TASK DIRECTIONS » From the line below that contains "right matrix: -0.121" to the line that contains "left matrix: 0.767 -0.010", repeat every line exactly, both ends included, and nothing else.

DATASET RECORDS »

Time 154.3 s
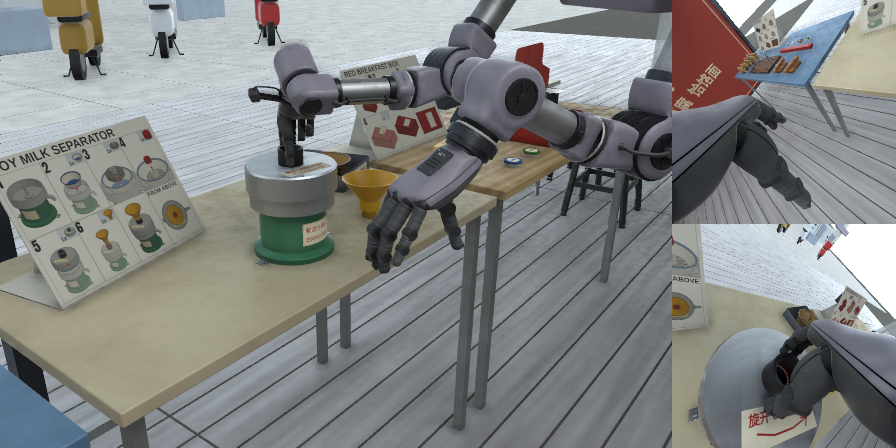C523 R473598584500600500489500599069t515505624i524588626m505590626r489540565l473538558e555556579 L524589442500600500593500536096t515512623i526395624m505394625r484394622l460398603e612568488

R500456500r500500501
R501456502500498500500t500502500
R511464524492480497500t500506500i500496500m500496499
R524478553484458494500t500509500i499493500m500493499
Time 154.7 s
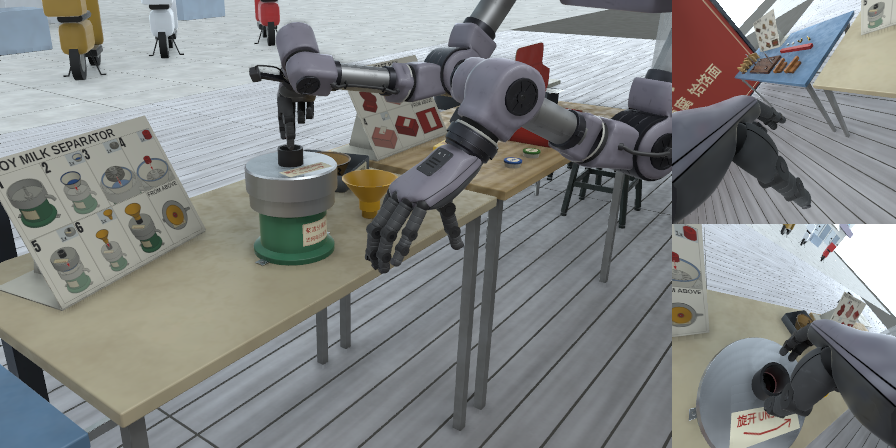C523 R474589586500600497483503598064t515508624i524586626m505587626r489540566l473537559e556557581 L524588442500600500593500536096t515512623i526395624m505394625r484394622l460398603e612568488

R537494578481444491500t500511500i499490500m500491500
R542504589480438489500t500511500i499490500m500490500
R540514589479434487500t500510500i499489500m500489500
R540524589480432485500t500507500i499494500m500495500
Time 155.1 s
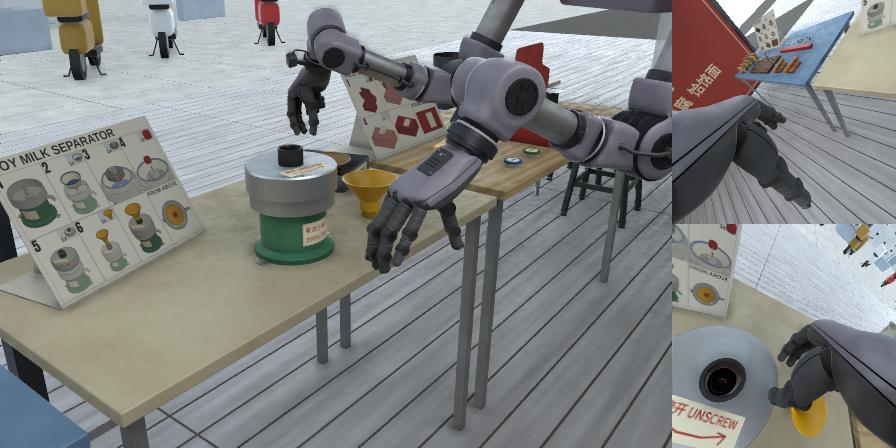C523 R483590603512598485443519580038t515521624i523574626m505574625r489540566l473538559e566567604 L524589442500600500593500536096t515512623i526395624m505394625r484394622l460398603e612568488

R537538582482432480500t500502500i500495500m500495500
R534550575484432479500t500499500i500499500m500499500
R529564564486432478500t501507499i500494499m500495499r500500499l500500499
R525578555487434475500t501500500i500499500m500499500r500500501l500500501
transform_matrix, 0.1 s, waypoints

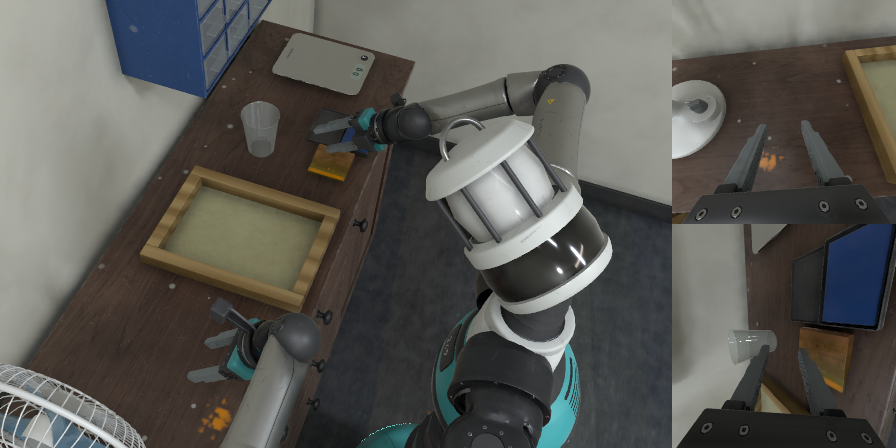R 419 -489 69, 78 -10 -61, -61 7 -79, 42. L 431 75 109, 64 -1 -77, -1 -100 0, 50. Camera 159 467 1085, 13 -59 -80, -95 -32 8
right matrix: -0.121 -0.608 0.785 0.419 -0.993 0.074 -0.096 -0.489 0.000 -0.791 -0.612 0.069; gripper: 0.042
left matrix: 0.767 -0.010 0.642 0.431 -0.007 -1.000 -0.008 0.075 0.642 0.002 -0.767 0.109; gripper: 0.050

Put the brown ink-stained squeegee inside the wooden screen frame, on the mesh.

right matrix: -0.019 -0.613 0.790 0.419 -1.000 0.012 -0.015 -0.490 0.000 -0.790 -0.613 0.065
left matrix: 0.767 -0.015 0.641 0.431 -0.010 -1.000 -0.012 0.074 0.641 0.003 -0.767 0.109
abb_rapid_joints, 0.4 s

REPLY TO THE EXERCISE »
right matrix: -0.121 -0.608 0.785 0.419 -0.993 0.074 -0.096 -0.489 0.000 -0.791 -0.612 0.069; gripper: 0.042
left matrix: 0.767 -0.010 0.642 0.431 -0.007 -1.000 -0.008 0.075 0.642 0.002 -0.767 0.109; gripper: 0.050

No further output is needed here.